レビュー
ビッグマイナーチェンジが施されたLSの進化点をチェック

価格は1,351万円。レクサスのフラッグシップモデル「LS Fスポーツ」に試乗

トヨタが世界展開している高級車ブランド「LEXUS(レクサス)」のラインアップの中で、フラッグシップモデルとして位置付けられているのが「LS」だ。

レクサス「LS」のフロントエクステリアとリアエクステリア

レクサス「LS」のフロントエクステリアとリアエクステリア

2017年に登場した5代目の現行LSは、2020年11月にビッグマイナーチェンジが実施され、内外装に変更が施されたほか、乗り心地などが改善されている。今回、パワートレインに3.5L V型6気筒ハイブリッドを搭載しているスポーティーモデルの「LS500h Fスポーツ」(税込価格:1,351万円)に試乗し、ネックとなっていた乗り心地がどこまで改善されているのかなどを含め、LSの進化点をレビューしたい。

2017年のフルモデルチェンジ時の、「LS Fスポーツ」のフロントフェイス

2017年のフルモデルチェンジ時の、「LS Fスポーツ」のフロントフェイス

2020年のマイナーチェンジ後の、「LS Fスポーツ」のフロントフェイス。ヘッドライト周りのデザインが変更されている

2020年のマイナーチェンジ後の、「LS Fスポーツ」のフロントフェイス。ヘッドライト周りのデザインが変更されている

まず、外観はヘッドライト周りに変更を受けている。マイナーチェンジ前は、デイタイムランニングランプがヘッドライトと分かれたデザインが採用されていたのだが、マイナーチェンジ後には一体化されたデザインが採用されている。また、テールランプはメッキパーツが廃されたことで、ランプの厚みがより強調された。全体的に、よりシンプルで洗練されたデザインが採用されている印象を受ける。

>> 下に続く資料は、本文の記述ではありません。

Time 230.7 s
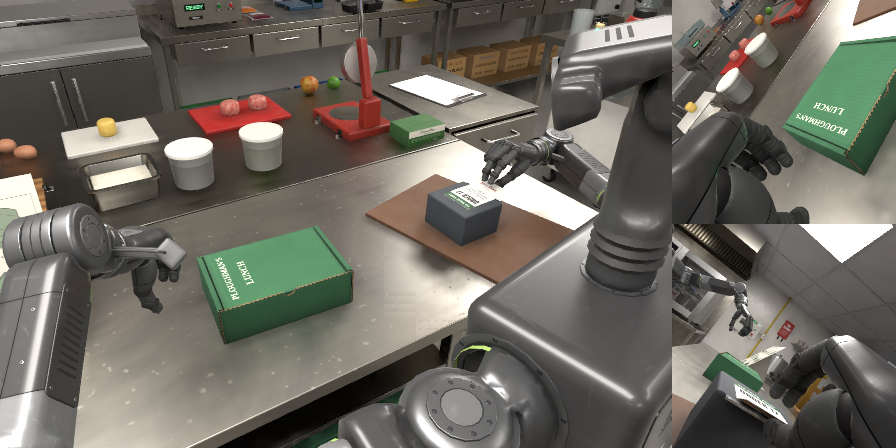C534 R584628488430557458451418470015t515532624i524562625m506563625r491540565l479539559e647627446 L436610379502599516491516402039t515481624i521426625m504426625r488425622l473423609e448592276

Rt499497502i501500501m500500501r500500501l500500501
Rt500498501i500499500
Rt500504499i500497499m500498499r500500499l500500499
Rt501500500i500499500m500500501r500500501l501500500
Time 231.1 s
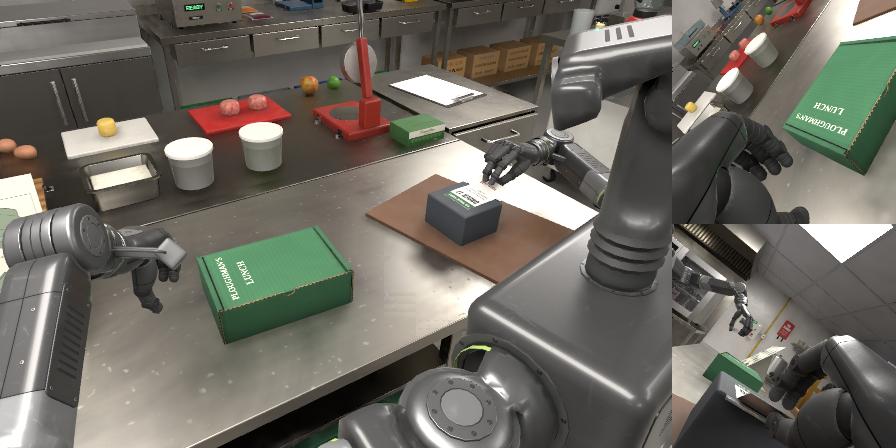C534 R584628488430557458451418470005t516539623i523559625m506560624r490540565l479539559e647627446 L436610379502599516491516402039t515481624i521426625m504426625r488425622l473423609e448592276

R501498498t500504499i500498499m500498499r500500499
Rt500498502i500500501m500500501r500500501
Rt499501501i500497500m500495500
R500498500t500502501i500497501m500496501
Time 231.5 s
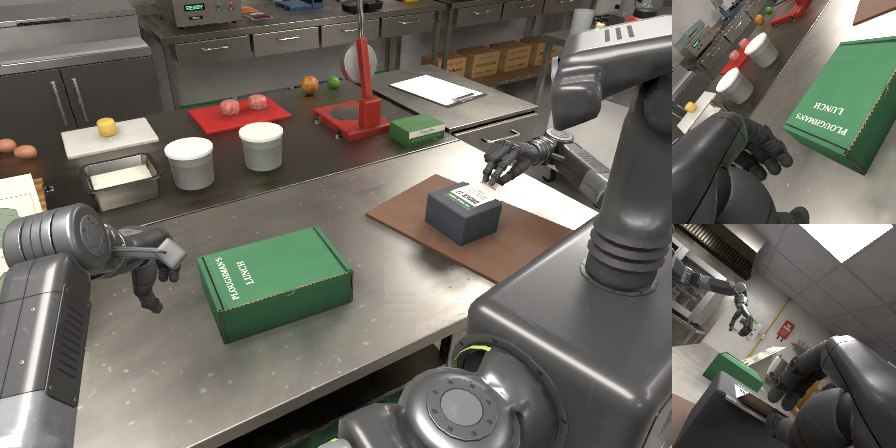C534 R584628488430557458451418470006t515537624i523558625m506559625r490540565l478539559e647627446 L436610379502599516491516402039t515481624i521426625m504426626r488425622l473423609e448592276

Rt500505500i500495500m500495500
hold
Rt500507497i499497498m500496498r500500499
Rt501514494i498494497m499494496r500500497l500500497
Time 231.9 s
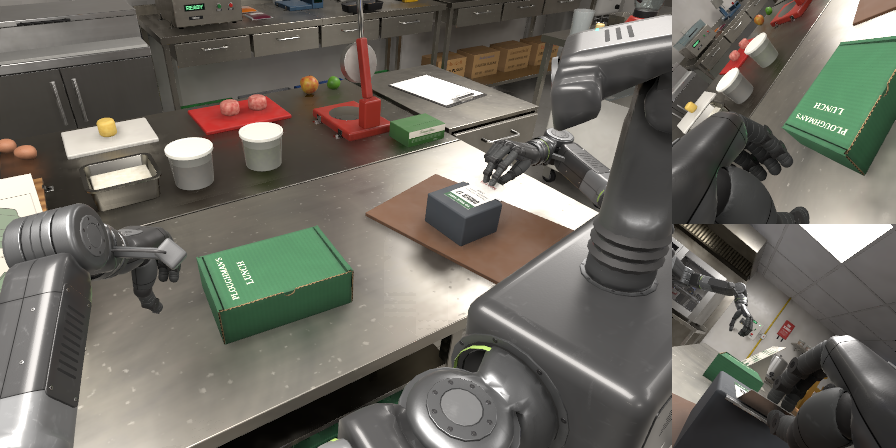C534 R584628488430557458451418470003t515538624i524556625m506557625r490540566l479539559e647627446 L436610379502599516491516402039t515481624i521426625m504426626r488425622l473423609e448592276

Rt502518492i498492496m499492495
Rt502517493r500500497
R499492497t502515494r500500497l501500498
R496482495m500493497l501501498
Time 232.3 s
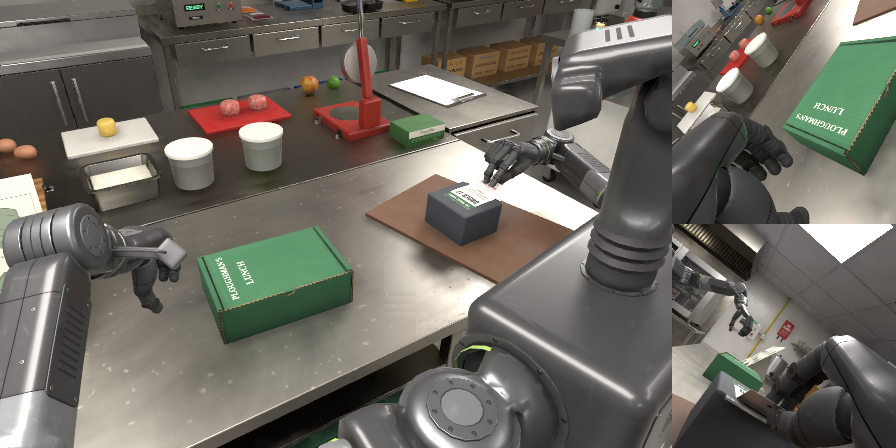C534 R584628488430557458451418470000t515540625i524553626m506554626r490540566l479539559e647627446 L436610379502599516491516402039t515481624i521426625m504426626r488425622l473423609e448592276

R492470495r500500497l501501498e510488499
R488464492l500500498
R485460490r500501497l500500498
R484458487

レクサス「LS」のインパネと、新たにタッチパネルが採用されている「12.3インチタッチワイドディスプレイ」

レクサス「LS」のインパネと、新たにタッチパネルが採用されている「12.3インチタッチワイドディスプレイ」

内装は、インパネ中央のワイドディスプレイが変更されている。ディスプレイは、大きさこそ以前と同じ12.3インチのものだが、タッチディスプレイになったことから、操作性は以前に比べてなじみやすくなった。なお、タッチディスプレイを採用したことによって、モニター画面の位置も手前へと移されている。

レクサス「LS Fスポーツ」の走行イメージ

レクサス「LS Fスポーツ」の走行イメージ

LS Fスポーツに乗り込み、走り始めてすぐに気付いたのが、操舵した時の車両の反応のよさだった。これまでも、鈍さは感じなかったのだが、マイナーチェンジ後は操舵に対する車両の動きが、より正確に変わるようになっている。2,260kgもの車重をも、あまり意識させない。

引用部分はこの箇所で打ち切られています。